Dear Umbra,

Do you have any tips on dealing with the nasty black mold that appears in bathrooms without dousing it in highly toxic chemicals?

Kirsten

Dearest Kirsten,

I read that hydrogen peroxide would work, so I tried it for you in the Grist Test Bathroom. The recommendation was to dilute the solution in a spray bottle, spritz the mold, then return a few hours later to wipe it away. It didn’t work. But my control mold is deeply embedded within the grout and caulking. Perhaps if I had acted earlier, when the mold first arrived, I would have had more success.

Grout, grout, let it all out.

Photo: Tim & Annette Gulick.

Another suggestion I’ve seen is to use Borax. I’ll try it right now. Hold on. Nope, that didn’t work either. (Another issue with my control mold is that I decided after my failed hydrogen peroxide attempt that it had permanently fused with the caulk and that said caulk therefore needed to be torn out. Hence I don’t have much of a mold sample to work with today.)

I suspect that the real answer to your question is this: Avoiding the mold, and avoiding having to resort to highly toxic responses to the mold, will best be achieved by regularly cleaning your bathroom with a basic vinegar/baking-soda/hot-water cocktail.
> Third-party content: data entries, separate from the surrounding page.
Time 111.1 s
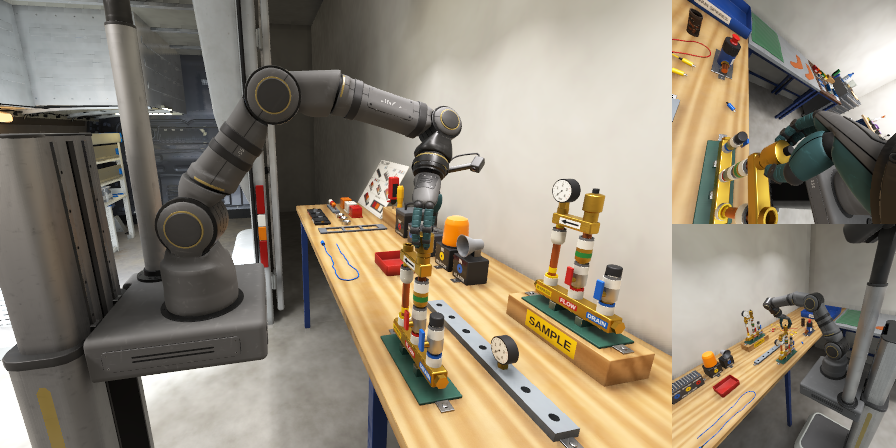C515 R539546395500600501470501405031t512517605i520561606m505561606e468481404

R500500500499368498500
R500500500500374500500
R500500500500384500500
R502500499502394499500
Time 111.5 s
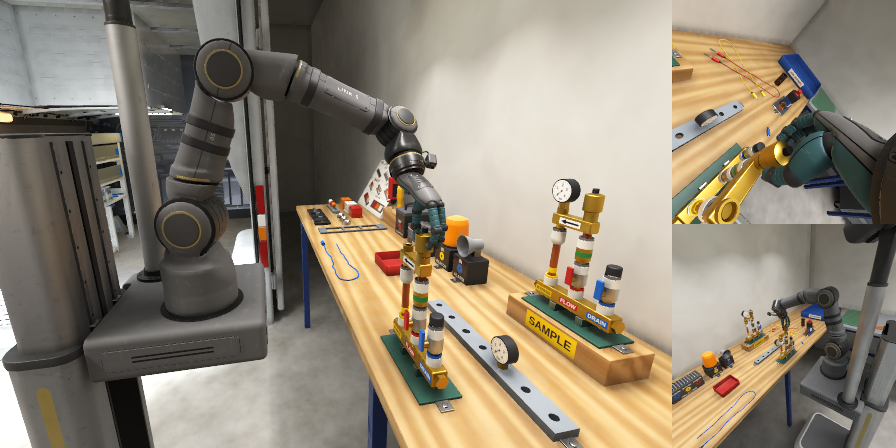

Isn’t that just so typical of environmentally conscious solutions? They often center on planning ahead and acting before a problem arises, and, frankly, that’s a pain in the neck. Want to bike instead of driving? Have to leave more time. How about carpooling? Have to arrange in advance. Don’t want to use pesticides in the garden? Get plants that will thrive in your area in the first place. Don’t want mold? Clean the bathroom. I get tired just thinking about it.

I’ll keep working on this for you. I’ll replace the caulk and try very hard to wash with vinegar and soap on a regular basis. If that doesn’t work, I’m going to paint the bathroom black.